Альпийские цветы, белоснежные одуванчики благоухали в росистых черно-зеленых высокогорных лугах в предрассветном мерцающем воздухе. Затем на горизонте небо разверзлось и живительная кровь зари разлилась по облакам.
Жуки, отливавшие голубизной, и огромные птицы со сверкающими перьями, проснувшиеся по неслышимому таинственному зову, поднимались со свистом с земли и зависали в воздухе на уровне человеческого роста, обратившись к пробуждающемуся солнцу.
Дрожь глубочайшего потрясения пробежала по всем моим членам, когда я увидел, почувствовал и понял эту грандиозную безмолвную молитву Творения.
Я повернул обратно и пошел в город. Моя огромная тень, как бы приклеенная к моим подошвам, скользила передо мной.

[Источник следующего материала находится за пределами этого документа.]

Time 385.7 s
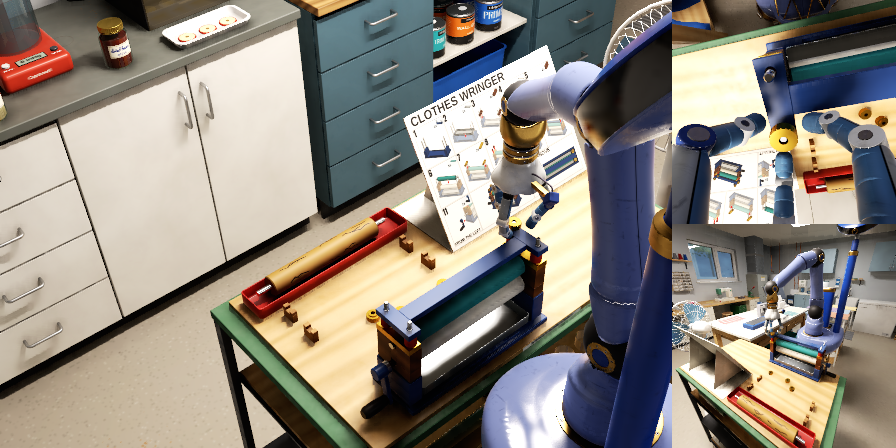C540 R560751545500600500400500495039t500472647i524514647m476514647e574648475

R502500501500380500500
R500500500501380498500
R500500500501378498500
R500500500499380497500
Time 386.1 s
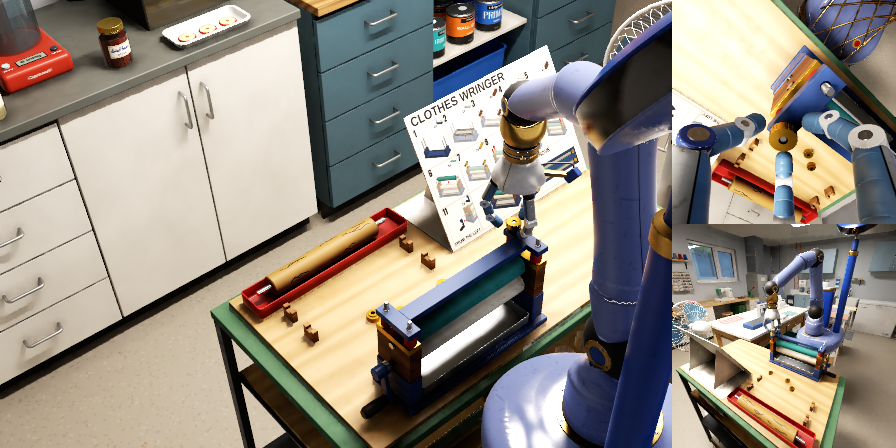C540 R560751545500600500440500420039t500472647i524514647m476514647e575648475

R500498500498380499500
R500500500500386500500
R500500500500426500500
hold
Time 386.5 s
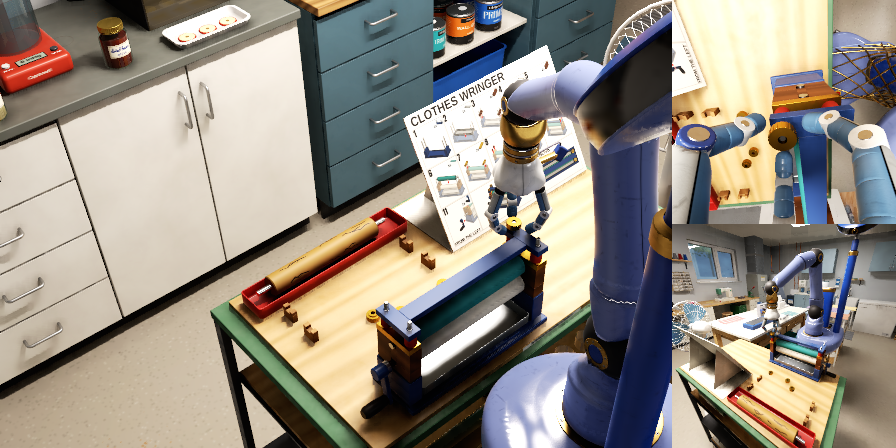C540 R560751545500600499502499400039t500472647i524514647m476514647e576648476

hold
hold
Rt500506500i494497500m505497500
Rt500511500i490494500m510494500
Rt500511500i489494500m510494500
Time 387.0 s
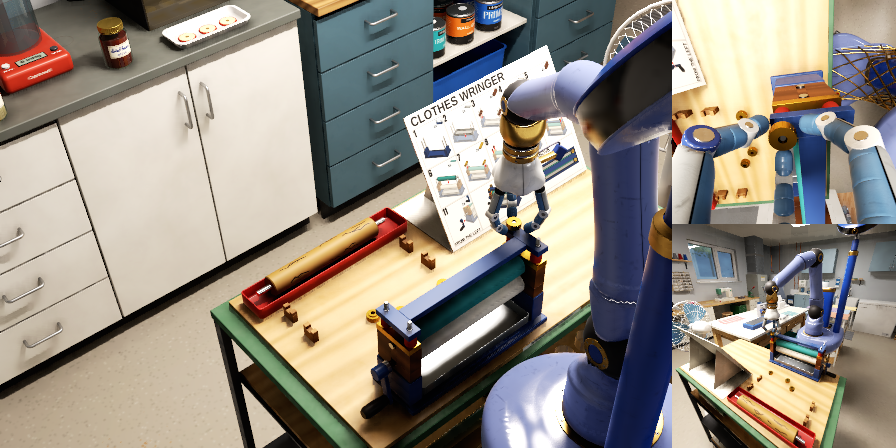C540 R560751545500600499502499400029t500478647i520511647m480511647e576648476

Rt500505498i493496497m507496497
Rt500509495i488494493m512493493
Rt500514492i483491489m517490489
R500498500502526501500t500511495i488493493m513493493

Тень — это цепь, которая привязывает нас к земле, это черный призрак, порожденный нами и обнаруживающий таящуюся в нас смерть всякий раз, когда наше тело попадает в поток световых лучей…
Когда я вошел в город, было уже совсем светло. Дети шумно стекались к школе. «Почему они не поют: „Таубеншлаг, Таубеншлаг, тра-ра-ра, Таубеншлаг“? — пришла мне в голову мысль. — Разве они не видят, что это я? Может быть, я стал настолько другим, что они меня более не узнают?»
Тут внезапно новая страшная мысль пронзила меня: «А ведь я никогда не был ребенком! Даже в приюте, совсем маленьким. Я никогда не знал тех игр, в которые они играли. Даже тогда, когда мое тело почти механически участвовало в них, мои мысли были где-то совсем далеко. Во мне живет какой-то древний старик, и только мое тело кажется молодым! Точильщик, наверное, угадал это, поскольку вчера он говорил со мной как со взрослым».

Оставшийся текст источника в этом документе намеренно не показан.